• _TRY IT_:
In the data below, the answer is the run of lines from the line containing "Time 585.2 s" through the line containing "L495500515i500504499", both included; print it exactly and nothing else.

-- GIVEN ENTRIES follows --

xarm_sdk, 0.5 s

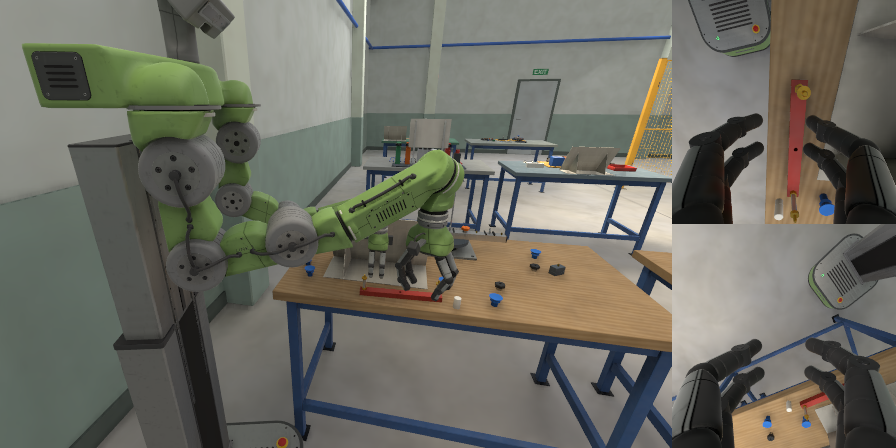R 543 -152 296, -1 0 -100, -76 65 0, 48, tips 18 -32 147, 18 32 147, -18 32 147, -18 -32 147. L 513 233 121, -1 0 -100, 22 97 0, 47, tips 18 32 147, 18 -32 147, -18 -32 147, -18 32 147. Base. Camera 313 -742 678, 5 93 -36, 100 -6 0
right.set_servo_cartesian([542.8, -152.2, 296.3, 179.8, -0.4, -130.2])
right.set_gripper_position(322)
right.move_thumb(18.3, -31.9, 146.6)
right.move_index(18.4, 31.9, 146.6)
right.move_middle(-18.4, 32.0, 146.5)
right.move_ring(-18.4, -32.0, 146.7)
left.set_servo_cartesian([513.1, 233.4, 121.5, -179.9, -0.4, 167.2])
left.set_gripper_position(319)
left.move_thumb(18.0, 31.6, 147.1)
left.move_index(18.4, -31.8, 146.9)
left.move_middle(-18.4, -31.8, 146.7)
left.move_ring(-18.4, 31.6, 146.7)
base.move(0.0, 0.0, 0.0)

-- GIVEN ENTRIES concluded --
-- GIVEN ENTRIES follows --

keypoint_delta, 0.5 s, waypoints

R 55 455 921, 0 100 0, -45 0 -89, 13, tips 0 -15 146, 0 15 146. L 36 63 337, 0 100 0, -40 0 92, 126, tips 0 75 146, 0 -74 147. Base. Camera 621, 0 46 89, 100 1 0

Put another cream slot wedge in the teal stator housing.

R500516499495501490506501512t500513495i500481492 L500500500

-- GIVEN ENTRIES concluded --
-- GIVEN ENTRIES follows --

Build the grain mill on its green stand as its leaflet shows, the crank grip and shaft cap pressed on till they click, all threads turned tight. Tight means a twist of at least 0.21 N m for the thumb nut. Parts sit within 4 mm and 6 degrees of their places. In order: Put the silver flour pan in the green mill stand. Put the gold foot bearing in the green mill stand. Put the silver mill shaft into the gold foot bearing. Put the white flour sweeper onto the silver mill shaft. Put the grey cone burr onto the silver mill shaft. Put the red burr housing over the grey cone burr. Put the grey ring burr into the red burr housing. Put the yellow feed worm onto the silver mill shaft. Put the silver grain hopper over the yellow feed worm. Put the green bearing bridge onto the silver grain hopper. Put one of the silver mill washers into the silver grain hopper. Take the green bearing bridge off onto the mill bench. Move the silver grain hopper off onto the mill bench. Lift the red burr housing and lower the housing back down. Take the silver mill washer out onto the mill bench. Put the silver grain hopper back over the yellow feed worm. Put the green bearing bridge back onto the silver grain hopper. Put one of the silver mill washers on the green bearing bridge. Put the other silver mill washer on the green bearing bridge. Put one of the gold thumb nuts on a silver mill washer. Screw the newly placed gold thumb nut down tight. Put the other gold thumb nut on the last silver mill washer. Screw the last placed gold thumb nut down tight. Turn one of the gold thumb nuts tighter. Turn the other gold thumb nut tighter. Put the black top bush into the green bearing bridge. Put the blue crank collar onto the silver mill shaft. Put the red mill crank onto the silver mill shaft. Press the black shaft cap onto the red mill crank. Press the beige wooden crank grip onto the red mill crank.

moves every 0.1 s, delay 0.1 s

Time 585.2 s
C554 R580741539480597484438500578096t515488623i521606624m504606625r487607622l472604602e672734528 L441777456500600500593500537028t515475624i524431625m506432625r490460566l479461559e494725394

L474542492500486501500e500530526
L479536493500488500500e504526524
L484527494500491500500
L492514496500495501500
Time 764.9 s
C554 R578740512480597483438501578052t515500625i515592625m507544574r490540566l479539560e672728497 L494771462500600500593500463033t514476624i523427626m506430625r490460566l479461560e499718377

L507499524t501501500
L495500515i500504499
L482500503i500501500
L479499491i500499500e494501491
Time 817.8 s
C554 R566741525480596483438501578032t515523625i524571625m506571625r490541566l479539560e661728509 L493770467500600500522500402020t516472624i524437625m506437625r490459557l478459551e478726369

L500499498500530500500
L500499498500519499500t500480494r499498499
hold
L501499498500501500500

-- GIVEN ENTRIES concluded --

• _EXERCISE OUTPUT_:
Time 585.2 s
C554 R580741539480597484438500578096t515488623i521606624m504606625r487607622l472604602e672734528 L441777456500600500593500537028t515475624i524431625m506432625r490460566l479461559e494725394

L474542492500486501500e500530526
L479536493500488500500e504526524
L484527494500491500500
L492514496500495501500
Time 764.9 s
C554 R578740512480597483438501578052t515500625i515592625m507544574r490540566l479539560e672728497 L494771462500600500593500463033t514476624i523427626m506430625r490460566l479461560e499718377

L507499524t501501500
L495500515i500504499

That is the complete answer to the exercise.